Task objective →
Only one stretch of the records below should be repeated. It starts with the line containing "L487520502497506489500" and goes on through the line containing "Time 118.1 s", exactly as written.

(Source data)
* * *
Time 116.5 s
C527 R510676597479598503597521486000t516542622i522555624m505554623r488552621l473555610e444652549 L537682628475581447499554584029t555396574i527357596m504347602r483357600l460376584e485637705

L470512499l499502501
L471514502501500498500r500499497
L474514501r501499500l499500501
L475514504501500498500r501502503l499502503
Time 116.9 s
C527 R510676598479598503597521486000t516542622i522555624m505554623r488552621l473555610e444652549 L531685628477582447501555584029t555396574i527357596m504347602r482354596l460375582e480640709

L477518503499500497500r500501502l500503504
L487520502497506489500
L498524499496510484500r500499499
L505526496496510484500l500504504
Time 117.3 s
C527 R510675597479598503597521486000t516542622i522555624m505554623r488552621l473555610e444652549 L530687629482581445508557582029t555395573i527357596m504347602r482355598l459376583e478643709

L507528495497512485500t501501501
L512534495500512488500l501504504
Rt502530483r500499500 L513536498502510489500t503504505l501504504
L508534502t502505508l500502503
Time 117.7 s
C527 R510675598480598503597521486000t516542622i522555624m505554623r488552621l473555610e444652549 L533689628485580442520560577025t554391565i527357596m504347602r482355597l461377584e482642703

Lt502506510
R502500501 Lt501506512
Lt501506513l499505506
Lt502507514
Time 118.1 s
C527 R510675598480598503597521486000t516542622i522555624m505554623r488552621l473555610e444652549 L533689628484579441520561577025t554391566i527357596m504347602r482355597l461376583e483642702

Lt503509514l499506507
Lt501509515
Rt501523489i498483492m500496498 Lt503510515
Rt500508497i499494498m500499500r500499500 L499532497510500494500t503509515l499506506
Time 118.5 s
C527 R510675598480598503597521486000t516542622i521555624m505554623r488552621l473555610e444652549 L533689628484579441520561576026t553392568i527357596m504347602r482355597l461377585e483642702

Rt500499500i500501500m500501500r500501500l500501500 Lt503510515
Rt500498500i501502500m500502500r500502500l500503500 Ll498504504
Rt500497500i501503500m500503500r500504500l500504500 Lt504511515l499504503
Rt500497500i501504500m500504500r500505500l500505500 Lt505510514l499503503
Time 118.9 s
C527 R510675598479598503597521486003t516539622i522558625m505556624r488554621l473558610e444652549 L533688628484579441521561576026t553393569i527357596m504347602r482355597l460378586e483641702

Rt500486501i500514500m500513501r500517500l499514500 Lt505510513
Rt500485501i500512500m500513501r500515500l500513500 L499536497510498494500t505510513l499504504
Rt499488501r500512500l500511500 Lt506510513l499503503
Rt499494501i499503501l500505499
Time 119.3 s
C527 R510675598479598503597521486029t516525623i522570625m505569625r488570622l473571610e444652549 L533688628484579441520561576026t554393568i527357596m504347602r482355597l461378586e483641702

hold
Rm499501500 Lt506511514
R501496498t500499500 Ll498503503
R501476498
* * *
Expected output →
L487520502497506489500
L498524499496510484500r500499499
L505526496496510484500l500504504
Time 117.3 s
C527 R510675597479598503597521486000t516542622i522555624m505554623r488552621l473555610e444652549 L530687629482581445508557582029t555395573i527357596m504347602r482355598l459376583e478643709

L507528495497512485500t501501501
L512534495500512488500l501504504
Rt502530483r500499500 L513536498502510489500t503504505l501504504
L508534502t502505508l500502503
Time 117.7 s
C527 R510675598480598503597521486000t516542622i522555624m505554623r488552621l473555610e444652549 L533689628485580442520560577025t554391565i527357596m504347602r482355597l461377584e482642703

Lt502506510
R502500501 Lt501506512
Lt501506513l499505506
Lt502507514
Time 118.1 s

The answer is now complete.